Prova técnica não é um documento só. São camadas diferentes, que respondem a perguntas diferentes, e um dossiê bem montado separa uma da outra. É comum receber um certificado de rosca e achar que se recebeu uma comprovação de travamento sob vibração — são coisas distintas.
| Camada | A que pergunta ela responde | Onde ela está |
|---|---|---|
| Norma de desempenho | A peça atende aos requisitos mecânicos da classe declarada? | Seção “As normas de desempenho e de rosca”, abaixo |
| Norma de rosca | A rosca é intercambiável com o parafuso do projeto? | Mesma seção |
| Ensaio independente | O travamento resiste a vibração transversal, e quem fez a medição? | Ensaio Junker no CETIM |
| Homologação ferroviária | O produto é aceito no caderno de encargos de material rodante? | Normas SNCF de fixação |
| Tratamento de superfície | A peça sobrevive à atmosfera do ativo e sai na desmontagem? | Seção “Tratamentos de superfície”, abaixo |
| Sistema de gestão | Existe um sistema da qualidade por trás da produção? | Sem página dedicada neste site — a certificação ISO 9001 é declarada para a linha |
O princípio de travamento amarra as camadas. A tecnologia HFR, desenvolvida pela J. Lanfranco & Cie, trava por deformação elástica controlada do próprio aço: fendas usinadas na coroa da porca fazem o material se deformar elasticamente no aperto, gerando o torque prevalente que segura a junta. Por ser elástico, o travamento não se consome na primeira montagem — daí a reutilização de cinco vezes ou mais declarada para a linha, reunida na página de porcas autotravantes.
A especificação começa pelo material e pela classe, porque é o par material + classe que define a faixa de temperatura de trabalho e o conjunto normativo aplicável.
| Material | Classes | Faixa de trabalho | Norma de desempenho |
|---|---|---|---|
| Aço carbono | QV (8) · QK (10) · QL (12) | −50 °C a +300 °C | NF EN ISO 2320 / ISO 898-2 |
| Aço inoxidável | A2-70 (ZE) · A4-70 (ZK) · A4-80 (ZH) | −200 °C a +400 °C | NF EN ISO 3506-2 / ISO 2320 |
As faixas acima valem para o grupo de material, não para cada classe isoladamente. A escolha da classe é de resistência mecânica; a do material é de ambiente, e o inox é a linha indicada para atmosfera corrosiva.
Na rosca, a linha cobre ISO 965-2 na métrica e UNC/UNF conforme ANSI B1.1, além do padrão BS. Checagem barata que evita retrabalho caro: rosca certa na norma errada não monta em campo.
Fora do aço carbono e do inox, há latão, bronze e titânio sob consulta, assim como outros diâmetros e tipos de arruela — nenhum é item de prateleira.
Vale registrar com clareza, porque a confusão é frequente em dossiê técnico: a NF E 25035 é a norma do tratamento anti-engripante Stanal® 400. Ela descreve um tratamento de superfície.

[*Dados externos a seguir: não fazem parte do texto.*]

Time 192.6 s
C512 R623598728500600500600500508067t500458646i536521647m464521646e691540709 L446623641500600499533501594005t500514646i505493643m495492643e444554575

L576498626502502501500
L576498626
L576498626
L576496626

Não é norma de desempenho mecânico de porca em aço inoxidável — esse papel é da NF EN ISO 3506-2 em conjunto com a ISO 2320, como está na tabela acima.
A distinção importa na prática: quem exige a NF E 25035 achando que exige classe de resistência acaba especificando um revestimento, e quem a dispensa por achá-la redundante pode ficar sem o tratamento que evita o engripamento na desmontagem.
O Ensaio Junker é o teste de referência para travamento sob vibração transversal. O conjunto parafuso-porca é apertado com torque definido e submetido a ciclos de deslocamento transversal; a cada ciclo mede-se a tensão residual no parafuso. O resultado não é uma nota, é uma curva de perda de tensão ao longo dos ciclos — e quanto mais plana a curva, mais eficaz o fixador.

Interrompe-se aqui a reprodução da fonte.